Далее, порыв к действительности, или impetus (если этим словом правильно выражается по-латыни то, что греки называют ), – так как и считают между начальным благом природы, – разве не он же и представляет собою то, чем управляются жалкие движения безумных и те действия, которые наводят на нас ужас, когда извращается смысл и усыпляется разум?
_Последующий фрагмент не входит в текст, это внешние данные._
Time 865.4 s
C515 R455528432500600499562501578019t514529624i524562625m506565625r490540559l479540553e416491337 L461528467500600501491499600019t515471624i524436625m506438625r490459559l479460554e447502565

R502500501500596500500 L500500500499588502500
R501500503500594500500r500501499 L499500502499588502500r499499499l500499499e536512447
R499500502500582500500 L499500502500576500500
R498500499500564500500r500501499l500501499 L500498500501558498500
Затем сама добродетель, которой нет в числе начал природы, так как она присоединяется к ним после при посредстве науки, – добродетель, усвояющая себе высшее место между человеческими благами, – чем другим она здесь занята, как не беспрерывной войною с пороками, не внешними, а внутренними, не чужими, а нашими собственными? В первую очередь это относится к добродетели, которая по-гречески называется , а по-латыни temperantia (воздержание, целомудрие), которою обуздываются телесные похоти, чтобы не располагали души к соумышлению на какие-либо постыдные дела. Это ведь действительный порок, если апостол говорит так: «Плоть желает противного духу»; и пороку этому противодействует добродетель, если он же говорит так: «А дух – противного плоти: они друг другу противятся, так что вы не то делаете, что хотели бы» (Гал.5:17). А что хотим мы творить, когда желаем достигнуть конца высочайшего блага, как не то, чтобы плоть перестала страстно желать противного духу, чтобы в нас не существовало этого порока, которому противится своими желаниями дух? Хотя мы этого и хотим в настоящей жизни, но поскольку выполнить этого не в состоянии, с помощью Божией успеваем по крайней мере в том, что похотствующей против духа плоти не уступаем с покорностью со стороны духа и не допускаем увлечь себя к совершению греха с сочувствием ему со своей стороны. Итак, пока мы находимся в этой внутренней войне, мы должны быть далеки от мысли, будто достигли уже того блаженства, которого желаем достигнуть победой. И есть ли кто-нибудь до такой степени мудрый, что не имел бы решительно никакого столкновения с похотью?